In addition to the overlapping ROH hotspots, we also detected several population-specific ROH regions in two Duroc lines (Table 3). For AD pigs, a total of 108 (57 terms) AD-specific QTLs were retrieved for the QTLs of ROH hotspots (Supplementary Table 2). These QTLs were mainly enriched in exterior (“thoracolumbar vertebra number” and “iris pigmentation”), meat and carcass (“backfat between 3rd and 4th last ribs”), and reproduction (“age at puberty” and “number of stillborn”) traits. A total of 138 AD-specific genes were used to perform the GO and KEGG analyses. The results showed that candidate genes were mainly enriched in metabolic, muscle development, immunity, and organ development (Supplementary Table 3). Among these candidate genes, two genes (ADAD1 and PSMA8) were related to sperm development, two genes (MAD2L1 and SEC24D) were involved in embryonic development, and two genes (FGF2 and MYOZ1) were associated with growth (Table 3). For CD pigs, 479 (43 terms) CD-specific QTLs were identified (Supplementary Table 2), and these QTLs were mostly enriched in health (“CD8-positive leukocyte percentage and basophil percentage”) and exterior (“coping behavior”) traits.
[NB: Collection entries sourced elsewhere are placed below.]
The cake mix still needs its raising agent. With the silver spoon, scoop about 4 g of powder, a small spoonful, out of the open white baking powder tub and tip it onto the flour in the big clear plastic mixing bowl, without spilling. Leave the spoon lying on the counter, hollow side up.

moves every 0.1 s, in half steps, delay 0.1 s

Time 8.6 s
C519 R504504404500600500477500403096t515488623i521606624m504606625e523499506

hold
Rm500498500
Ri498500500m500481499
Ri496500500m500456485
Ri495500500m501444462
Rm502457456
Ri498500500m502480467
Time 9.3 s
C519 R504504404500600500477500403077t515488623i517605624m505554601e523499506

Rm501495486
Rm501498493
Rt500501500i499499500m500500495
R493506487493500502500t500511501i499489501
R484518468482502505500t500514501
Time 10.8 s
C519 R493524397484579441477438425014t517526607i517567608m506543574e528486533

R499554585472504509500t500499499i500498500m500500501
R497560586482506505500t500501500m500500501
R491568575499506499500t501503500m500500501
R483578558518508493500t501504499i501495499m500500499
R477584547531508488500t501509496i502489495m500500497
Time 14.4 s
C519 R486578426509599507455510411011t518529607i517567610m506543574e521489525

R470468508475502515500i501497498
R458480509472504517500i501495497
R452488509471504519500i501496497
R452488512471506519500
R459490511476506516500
The GO and KEGG analyses revealed that 151 CD-specific candidate genes were mainly enriched in immunity, stress response, and metabolism (Supplementary Table 3). Among these candidate genes, three genes (TSGA10, MAN2A2, and ICA1L) were associated with sperm development, eight genes (RECK, XPA, TRAF6, FHL2, REV1, RANBP2, IL1R1, and SATB2) were relevant to growth and/or skeletal development, and two genes (SIT1 and CD28) were related to immunity. In addition, we also found low values of π and Tajima's D and high values of FST between AD/CD and EWB in population-specific ROH regions, for example, SSC8 (103,000,000-106,166,798) in AD pigs and SSC1 (236,248,295-237,000,000) and SSC3 (49,360,000-55,461,707) in CD pigs (Supplementary Figure 3).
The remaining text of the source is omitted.